Remembering Pat Tillman, a Hero on and off the Field

Tommy Switzgable ’15
EE Staff Writer

As we transition from October to November, we forget about Halloween, tricks, and treats, and start to look forward to the elements of turkey, family, and especially Veterans. Veterans Day is one of America’s proudest holidays, as we remember those who fought for our country and risked their lives for our freedom. When this day comes around, the mind of a true football fan immediately jumps to the story of the beloved Pat Tillman.
Patrick Daniel Tillman was born in San Jose, California on November 6th, 1976. An exceptional athlete, Tillman grew to be the star of Leland High School’s football team, leading them to a California state championship, and receiving a full football scholarship to Arizona State University. Known for his fearlessness on the field, Tillman started all four years for the Sun Devils, leading them to a Rose Bowl Game and becoming the Pac-10’s defensive player of the year in 1997.
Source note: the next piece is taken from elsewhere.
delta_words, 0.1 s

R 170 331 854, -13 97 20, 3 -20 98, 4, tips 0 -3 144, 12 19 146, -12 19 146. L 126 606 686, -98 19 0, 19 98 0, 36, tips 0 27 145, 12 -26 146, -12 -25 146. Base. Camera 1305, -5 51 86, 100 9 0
On April 19th, 1998, Tillman experienced what every boy in the United States dreamed of; the Arizona Cardinals selected him with the 226th pick in the 1998 NFL draft. In the NFL, Tillman moved from the comfort of linebacker, in which he played in college, to safety. As a rookie he started 10 games out of the 16 played throughout an NFL season, which is unheard of for a 7th round draft pick. Throughout his 4 year NFL career with the Cardinals, Tillman recorded a total of 238 tackles, 2.5 sacks, 3 interceptions, and a forced fumble.
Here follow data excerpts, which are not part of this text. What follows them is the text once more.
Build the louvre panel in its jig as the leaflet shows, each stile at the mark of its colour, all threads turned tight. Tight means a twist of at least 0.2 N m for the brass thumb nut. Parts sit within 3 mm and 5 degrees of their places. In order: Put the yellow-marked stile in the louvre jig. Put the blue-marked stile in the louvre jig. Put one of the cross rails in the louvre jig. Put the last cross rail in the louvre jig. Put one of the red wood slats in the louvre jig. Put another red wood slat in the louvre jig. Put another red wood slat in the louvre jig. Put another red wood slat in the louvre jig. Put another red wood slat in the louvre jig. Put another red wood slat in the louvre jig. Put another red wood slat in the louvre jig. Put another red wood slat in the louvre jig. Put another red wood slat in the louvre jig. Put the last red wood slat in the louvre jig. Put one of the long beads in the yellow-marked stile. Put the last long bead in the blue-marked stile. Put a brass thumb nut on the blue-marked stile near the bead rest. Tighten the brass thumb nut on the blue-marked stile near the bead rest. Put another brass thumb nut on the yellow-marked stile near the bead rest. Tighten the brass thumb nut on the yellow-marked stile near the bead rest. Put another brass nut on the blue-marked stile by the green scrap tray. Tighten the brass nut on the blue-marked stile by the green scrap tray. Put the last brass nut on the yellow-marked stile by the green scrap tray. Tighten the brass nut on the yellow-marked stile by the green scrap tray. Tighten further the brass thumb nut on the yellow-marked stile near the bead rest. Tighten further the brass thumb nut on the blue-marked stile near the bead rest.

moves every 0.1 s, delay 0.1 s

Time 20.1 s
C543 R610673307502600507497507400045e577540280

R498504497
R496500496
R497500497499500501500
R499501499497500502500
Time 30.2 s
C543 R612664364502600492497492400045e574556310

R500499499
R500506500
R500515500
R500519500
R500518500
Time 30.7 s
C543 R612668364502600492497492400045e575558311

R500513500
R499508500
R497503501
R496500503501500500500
Eight long and confusing months after the September 11th attacks which shook America, Tillman made a decision that caused everyone in the NFL to stop dead in their tracks; Pat Tillman turned down a 3-year $3.6 million contract from the Cardinals to enlist in the US Army, showing an astonishing loyalty to his country. Tillman and his brother Kevin, a promising pitcher for the Cleveland Indians, began their training at Fort Lewis, months before being deployed to Iraq.
On April 24th, 2002, a little after the 5 year anniversary of his NFL Draft Day, Pat Tillman, was tragically killed by friendly fire in Afghanistan. It rained in Phoenix that day, fittingly, as the city wept for the loss of a true leader on and off the field. Tillman was posthumously awarded the Purple Heart Award for the sacrifices he made to instill freedom in his country. The Arizona State Sun Devils and Arizona Cardinals also made it their priorities to retire Pat Tillman’s #42 and #40, respectively.
His military uniform resides in the Pro Football Hall of Fame in Canton, Ohio where it will stand the test of time. I remember seeing it as a young boy and understanding the courage that he brought to the gridiron, and the courage that he brought to the battlefield.
Although the stories of every Veteran differ, their loyalty and sacrifices to this country deserve our highest admiration.